A simplistic, back of the napkin approach would be something like this:
int8_t wd_tickle[NUM_TASKS]
void taskA_main()
{
...
// main loop
while(1) {
...
wd_tickle[TASKA_NUM]++;
}
}
... tasks B, C, D... follow similar pattern
void watchdog_task()
{
for(int i= 0; i < NUM_TASKS; i++) {
if(0 == wd_tickle[i]) {
// Egads! The task didn't kick us! Reset and record the task number
}
}
}
How is your system working exactly? I always use a combination of software and hardware watchdogs. Let me explain...
My example assumes you're working with a preemptive real time kernel and you have watchdog support in your cpu/microcontroller. This watchdog will perform a reset if it was not kicked withing a certain period of time. You want to check two things:
1) The periodic system timer ("RTOS clock") is running (if not, functions like "sleep" would no longer work and your system is unusable).
2) All threads can run withing a reasonable period of time.
My RTOS (www.lieron.be/micror2k) provides the possibility to run code in the RTOS clock interrupt handler. This is the only place where you refresh the hardware watchdog, so you're sure the clock is running all the time (if not the watchdog will reset your system).
In the idle thread (always running at lowest priority), a "software watchdog" is refreshed. This is simply setting a variable to a certain value (e.g. 1000). In the RTOS clock interrupt (where you kick the hardware watchdog), you decrement and check this value. If it reaches 0, it means that the idle thread has not run for 1000 clock ticks and you reboot the system (can be done by looping indefinitely inside the interrupt handler to let the hardware watchdog reboot).
Now for your original question. I assume the system clock keeps running, so it's the software watchdog that resets the system. In the RTOS clock interrupt handler, you can do some "statistics gathering" in case the software watchdog situation occurs. Instead of resetting the system, you can see what thread is running at each clock tick (after the problem occurs) and try to find out what's going on. It's not ideal, but it will help.

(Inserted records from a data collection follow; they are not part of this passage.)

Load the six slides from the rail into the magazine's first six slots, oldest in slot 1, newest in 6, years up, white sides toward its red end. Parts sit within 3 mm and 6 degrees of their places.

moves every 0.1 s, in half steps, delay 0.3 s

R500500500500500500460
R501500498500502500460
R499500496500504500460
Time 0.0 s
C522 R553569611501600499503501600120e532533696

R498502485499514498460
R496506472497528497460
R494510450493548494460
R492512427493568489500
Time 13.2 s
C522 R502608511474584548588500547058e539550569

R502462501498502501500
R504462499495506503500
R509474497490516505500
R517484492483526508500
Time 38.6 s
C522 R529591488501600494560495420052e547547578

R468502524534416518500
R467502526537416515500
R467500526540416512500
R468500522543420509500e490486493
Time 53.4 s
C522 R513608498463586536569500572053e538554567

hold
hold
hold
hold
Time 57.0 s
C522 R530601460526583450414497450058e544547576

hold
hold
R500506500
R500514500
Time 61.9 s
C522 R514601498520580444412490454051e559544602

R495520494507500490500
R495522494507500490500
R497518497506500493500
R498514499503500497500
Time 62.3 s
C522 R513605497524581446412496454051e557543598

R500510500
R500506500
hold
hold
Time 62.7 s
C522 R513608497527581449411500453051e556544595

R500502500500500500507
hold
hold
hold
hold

Another option is to add several software watchdogs at different priorities. Have the idle thread set VariableA to 1000 and have a (dedicated) medium priority thread set Variable B. In the RTOS clock interrupt handler, you check both variables. With this information you know if the looping thread has a priority higher then "medium" or lower then "medium". If you wish you can add a 3rd or 4th or how many software watchdogs you like. Worst case, add a software watchdog for each priority that's used (will cost you as many extra threads though).